One of the most common questions I get when someone asks about my brewing hobby is how much it costs. My usual answer would be to give them the cost of the grain/hops bill of my most recent batch. Most of the time I figured on $60 for a 12 gallon batch. Broadly applied, $5/gallon, about 10 bottles per gallon equals $0.50 per bottle. Of course it is more complicated than that, as there are other costs than the ingredients such as fuel, cleaners, caps, adjuncts, water, electricity, etc, and the bottles per batch vary too (sometimes you get more, sometimes less), as do fuel costs, and even the raw materials (grain and hops) have changed batch to batch. You get the picture.
Since I went about the task of justifying a grain mill purchase based on a potential cost savings, I figured I ought to make a rough estimate of all of my costs. Of course, I only had the receipts for a few batches, and had to guess and estimate usages on other things. If I couldn't ascertain what I actually paid, I used today's prices to estimate. My good records only go back to June (when I started using qbrew software), and I found I rarely made note of the number of bottles we actually got. There were also costs I couldn't estimate such as electricity (used for washing/sterilizing bottles in the dishwasher (with no detergent)) and water (much water and hot water is used to clean) which I ignored altogether. And of course, there are no labor costs, and since I recycle my bottles, no costs there, either. Nor is there any equipment depreciation or packaging costs.

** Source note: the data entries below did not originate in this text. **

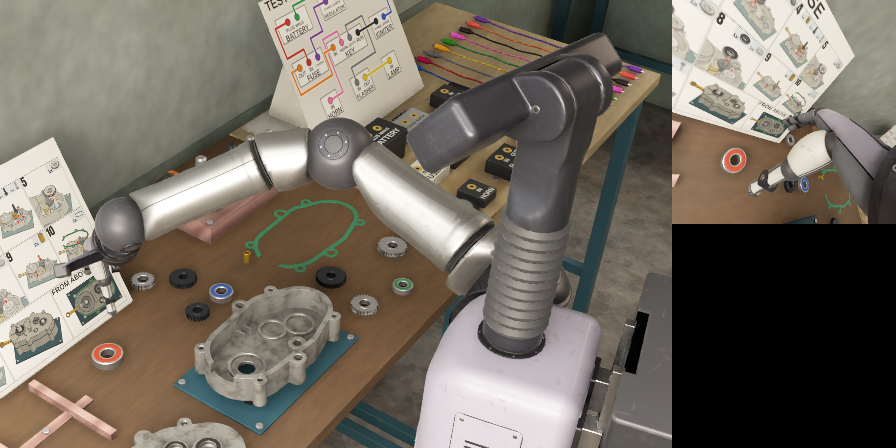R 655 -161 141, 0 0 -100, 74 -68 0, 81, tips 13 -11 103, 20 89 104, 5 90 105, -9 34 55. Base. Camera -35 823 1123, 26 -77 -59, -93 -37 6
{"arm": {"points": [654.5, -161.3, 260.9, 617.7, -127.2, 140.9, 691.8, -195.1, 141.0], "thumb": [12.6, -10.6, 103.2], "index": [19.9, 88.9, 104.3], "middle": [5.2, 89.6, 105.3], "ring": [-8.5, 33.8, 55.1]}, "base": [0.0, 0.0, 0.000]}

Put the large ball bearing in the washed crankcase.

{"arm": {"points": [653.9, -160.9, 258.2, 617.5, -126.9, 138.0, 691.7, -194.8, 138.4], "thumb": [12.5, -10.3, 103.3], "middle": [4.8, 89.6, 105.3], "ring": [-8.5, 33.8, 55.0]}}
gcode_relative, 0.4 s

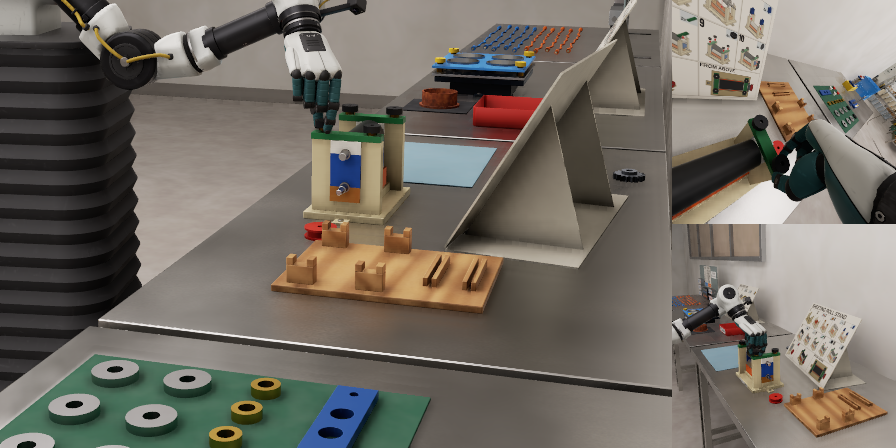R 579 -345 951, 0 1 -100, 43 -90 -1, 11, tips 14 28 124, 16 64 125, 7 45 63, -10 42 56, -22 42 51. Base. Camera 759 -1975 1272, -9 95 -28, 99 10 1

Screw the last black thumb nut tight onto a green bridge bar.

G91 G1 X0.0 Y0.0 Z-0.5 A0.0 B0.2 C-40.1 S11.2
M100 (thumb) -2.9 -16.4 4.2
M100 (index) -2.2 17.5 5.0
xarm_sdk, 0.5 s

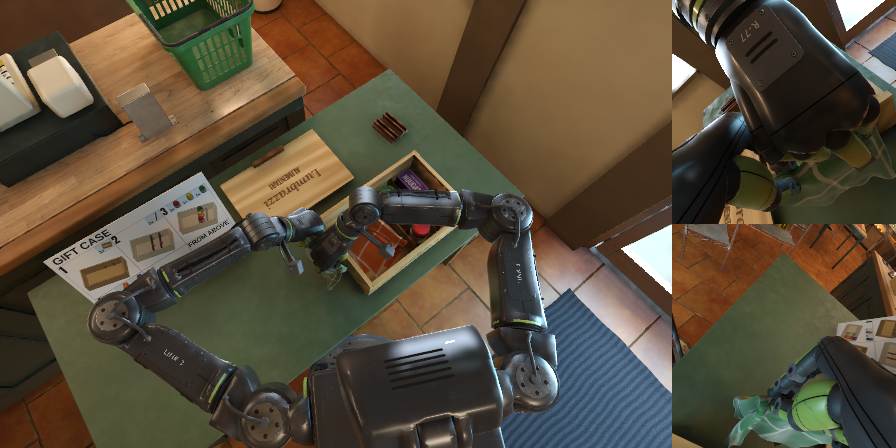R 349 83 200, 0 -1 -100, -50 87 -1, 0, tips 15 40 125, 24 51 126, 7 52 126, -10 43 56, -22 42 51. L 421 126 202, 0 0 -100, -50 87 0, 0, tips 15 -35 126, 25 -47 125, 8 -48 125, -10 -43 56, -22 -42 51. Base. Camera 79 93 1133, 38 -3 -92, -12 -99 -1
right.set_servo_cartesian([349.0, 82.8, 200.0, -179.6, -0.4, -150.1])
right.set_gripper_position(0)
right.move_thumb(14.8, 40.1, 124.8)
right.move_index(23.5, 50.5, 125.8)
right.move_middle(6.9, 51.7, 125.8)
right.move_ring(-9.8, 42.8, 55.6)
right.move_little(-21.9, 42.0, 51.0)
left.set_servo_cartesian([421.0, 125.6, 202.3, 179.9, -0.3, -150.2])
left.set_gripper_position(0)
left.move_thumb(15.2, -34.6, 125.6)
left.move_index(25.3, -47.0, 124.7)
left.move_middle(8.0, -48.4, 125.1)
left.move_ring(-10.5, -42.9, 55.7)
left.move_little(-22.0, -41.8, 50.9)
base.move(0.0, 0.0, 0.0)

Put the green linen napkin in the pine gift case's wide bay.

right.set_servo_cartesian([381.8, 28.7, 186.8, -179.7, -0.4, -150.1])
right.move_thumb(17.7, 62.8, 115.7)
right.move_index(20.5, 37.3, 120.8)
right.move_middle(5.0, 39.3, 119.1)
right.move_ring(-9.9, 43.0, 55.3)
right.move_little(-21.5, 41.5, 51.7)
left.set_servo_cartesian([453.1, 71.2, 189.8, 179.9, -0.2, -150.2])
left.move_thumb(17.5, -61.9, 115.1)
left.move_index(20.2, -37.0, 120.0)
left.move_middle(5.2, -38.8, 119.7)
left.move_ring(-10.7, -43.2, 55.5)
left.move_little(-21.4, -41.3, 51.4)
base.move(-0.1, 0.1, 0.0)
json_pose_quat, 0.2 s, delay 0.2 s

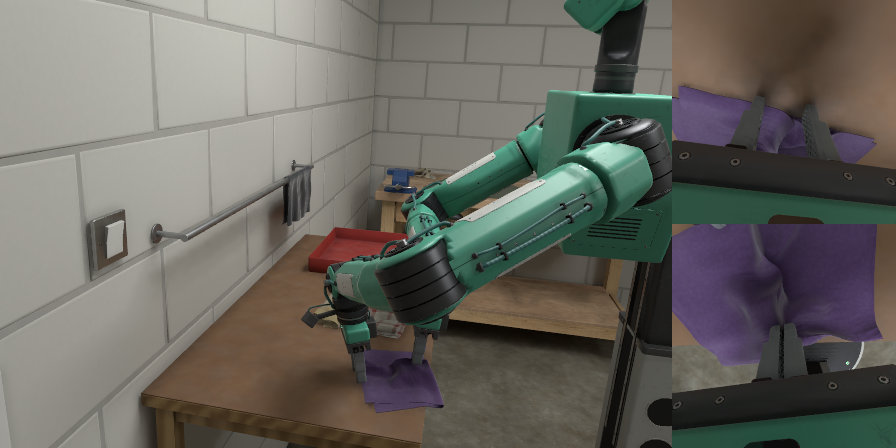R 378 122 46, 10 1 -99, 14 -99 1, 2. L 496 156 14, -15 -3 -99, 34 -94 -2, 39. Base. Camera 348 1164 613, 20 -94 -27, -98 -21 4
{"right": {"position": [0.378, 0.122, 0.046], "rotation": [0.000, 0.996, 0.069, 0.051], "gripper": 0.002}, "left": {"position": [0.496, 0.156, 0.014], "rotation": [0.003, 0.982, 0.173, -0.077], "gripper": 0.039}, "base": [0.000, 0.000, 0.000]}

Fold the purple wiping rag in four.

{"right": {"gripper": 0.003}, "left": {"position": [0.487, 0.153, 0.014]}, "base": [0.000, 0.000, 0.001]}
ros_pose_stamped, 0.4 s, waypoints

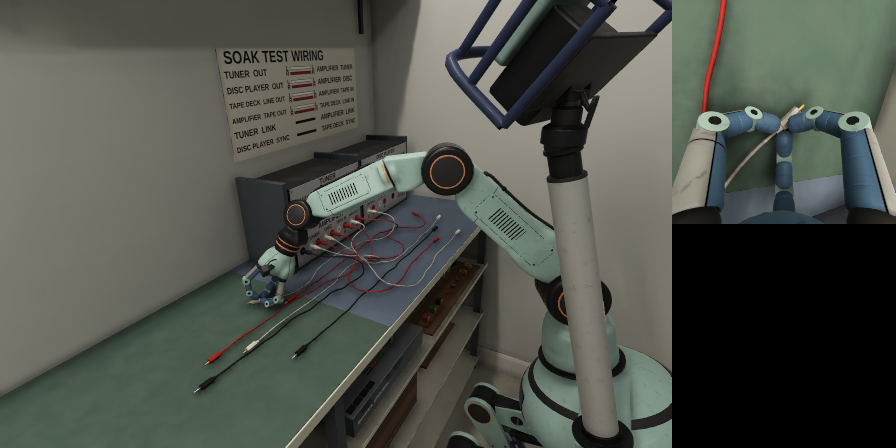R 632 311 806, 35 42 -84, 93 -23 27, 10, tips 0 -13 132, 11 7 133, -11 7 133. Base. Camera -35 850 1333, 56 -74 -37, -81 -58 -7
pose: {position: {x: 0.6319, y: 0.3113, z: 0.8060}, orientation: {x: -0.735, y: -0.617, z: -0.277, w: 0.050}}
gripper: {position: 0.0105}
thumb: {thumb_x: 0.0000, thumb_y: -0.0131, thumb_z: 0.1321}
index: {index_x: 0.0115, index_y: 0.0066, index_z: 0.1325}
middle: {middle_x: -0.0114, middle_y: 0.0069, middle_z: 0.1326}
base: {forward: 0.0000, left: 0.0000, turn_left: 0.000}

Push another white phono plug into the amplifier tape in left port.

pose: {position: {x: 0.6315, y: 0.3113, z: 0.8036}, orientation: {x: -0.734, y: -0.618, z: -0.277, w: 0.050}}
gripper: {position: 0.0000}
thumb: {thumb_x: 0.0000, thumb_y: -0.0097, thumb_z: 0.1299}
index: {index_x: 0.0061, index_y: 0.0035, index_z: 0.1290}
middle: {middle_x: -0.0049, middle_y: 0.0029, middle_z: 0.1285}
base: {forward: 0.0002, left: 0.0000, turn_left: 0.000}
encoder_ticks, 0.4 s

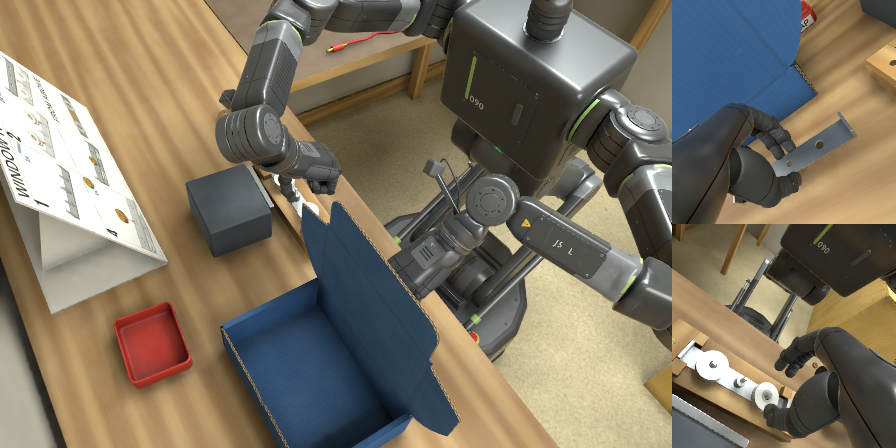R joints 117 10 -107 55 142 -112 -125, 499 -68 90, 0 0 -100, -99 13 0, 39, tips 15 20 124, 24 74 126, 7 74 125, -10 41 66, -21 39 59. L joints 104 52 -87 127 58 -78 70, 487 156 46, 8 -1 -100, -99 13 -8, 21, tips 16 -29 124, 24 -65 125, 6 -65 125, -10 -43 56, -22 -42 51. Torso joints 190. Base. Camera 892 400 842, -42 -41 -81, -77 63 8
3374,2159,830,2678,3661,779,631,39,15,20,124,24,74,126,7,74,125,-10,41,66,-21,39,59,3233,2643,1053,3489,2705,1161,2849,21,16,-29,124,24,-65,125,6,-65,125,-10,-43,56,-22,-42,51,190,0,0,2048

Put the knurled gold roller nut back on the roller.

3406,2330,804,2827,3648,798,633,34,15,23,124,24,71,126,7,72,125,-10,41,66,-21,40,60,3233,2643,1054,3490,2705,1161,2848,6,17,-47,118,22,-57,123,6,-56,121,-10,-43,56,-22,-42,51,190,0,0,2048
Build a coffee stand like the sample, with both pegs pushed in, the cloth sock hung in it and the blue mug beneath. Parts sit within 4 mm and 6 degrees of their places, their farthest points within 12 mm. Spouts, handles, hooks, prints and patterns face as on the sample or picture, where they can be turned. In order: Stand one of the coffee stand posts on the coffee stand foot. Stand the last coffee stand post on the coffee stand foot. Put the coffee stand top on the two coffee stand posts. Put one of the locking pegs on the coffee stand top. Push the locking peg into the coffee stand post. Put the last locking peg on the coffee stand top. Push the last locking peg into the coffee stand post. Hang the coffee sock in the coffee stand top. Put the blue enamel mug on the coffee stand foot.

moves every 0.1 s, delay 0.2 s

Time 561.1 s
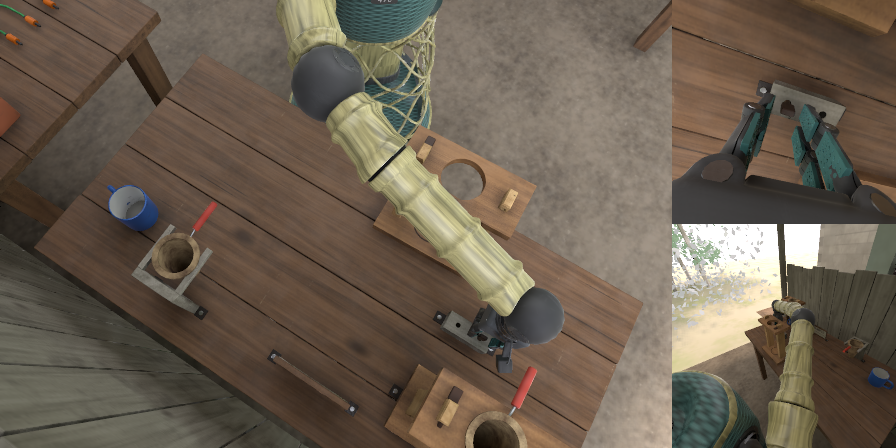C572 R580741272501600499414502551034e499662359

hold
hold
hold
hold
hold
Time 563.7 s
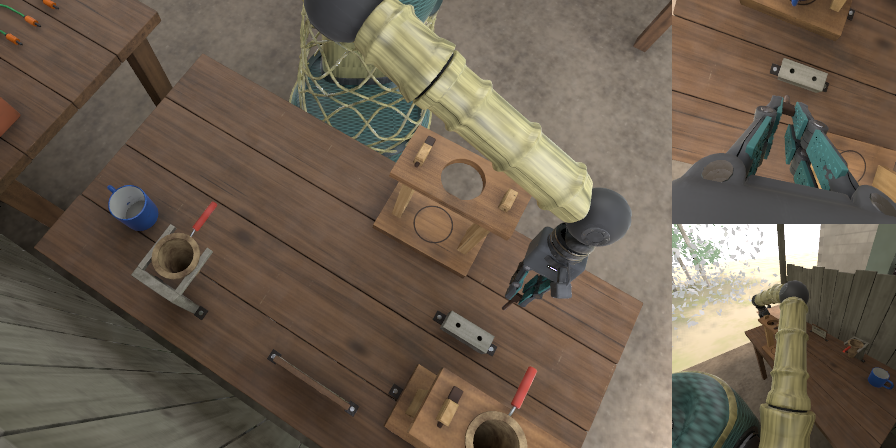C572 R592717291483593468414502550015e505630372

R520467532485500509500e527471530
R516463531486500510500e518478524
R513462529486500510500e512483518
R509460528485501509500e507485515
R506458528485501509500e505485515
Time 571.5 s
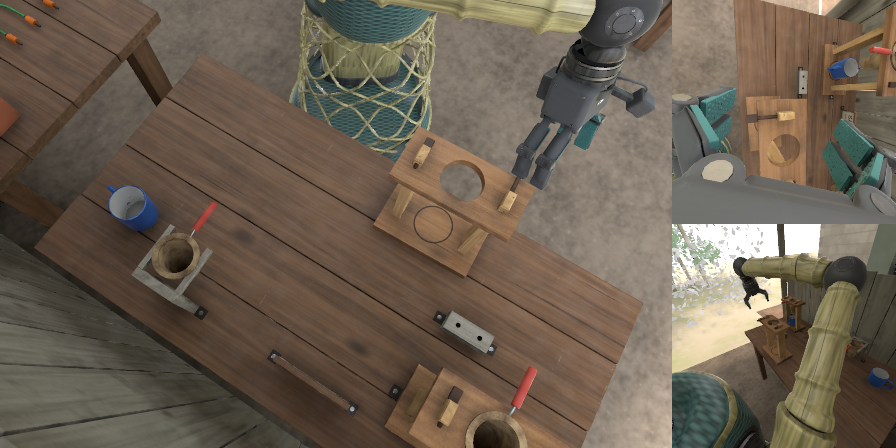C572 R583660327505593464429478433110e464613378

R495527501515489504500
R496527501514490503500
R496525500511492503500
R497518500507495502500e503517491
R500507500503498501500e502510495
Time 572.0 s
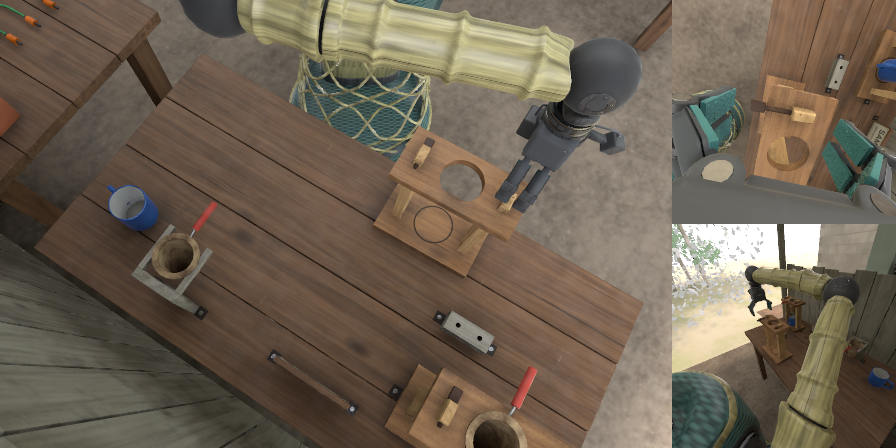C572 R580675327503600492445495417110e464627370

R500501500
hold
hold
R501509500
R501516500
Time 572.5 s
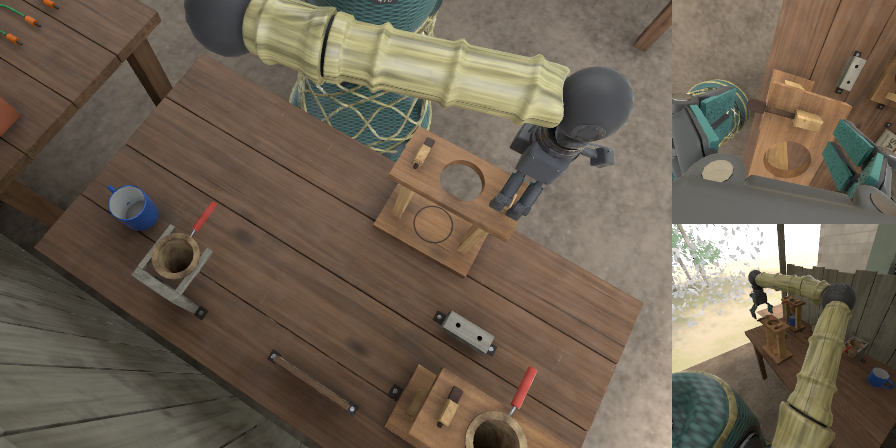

What I came up with was about $0.57 per bottle on average. I also figured that I could reduce the costs to under 50 cents a bottle with the grain mill and buying in bulk. Still, to compare to the retail cost of a craft beer six pack of $7.99 to $9.99 (or $1.33 to $1.66 per bottle), or the $2-3 for bar prices and I am personally ahead, but if I had to use new bottles for each batch (like the pros), my costs would be about $1.15 per bottle.
I have to figure that professional craft brewers can make beer for about 25-40 cents per bottle of comparative material costs (Iess for mega breweries). This is a wild-assed guess on my part; it could be 6 cents per bottle for all I know. That means that labor, packaging, marketing, profit, equipment depreciation, shipping, and distributor and retail mark up is about $1/bottle. So, for professional brewers volume discounts on materials, high efficiencies, and large volume batching are the keys to profitability. I have no idea what a craft brewery's profit per bottle actually is, and have no way of guessing. With the cost of a Super Bowl ad, you must figure that advertising/marketing is one of the largest costs for the big breweries, but you rarely see TV or radio ads for any brewery smaller than Sam Adams. You could also surmise that a small brewery's selling merchandise might be the difference between profit and loss. This is why I have no good free brewery swag.
The business of brewing intrigues me. It takes so much more than good beer to become successful. I haven't quite even gotten up to good beer, but I am a harsh critic of my own abilities. People like it....most of the time. I do wish I could sell it, though. It would be difficult, but it might beat working for a living.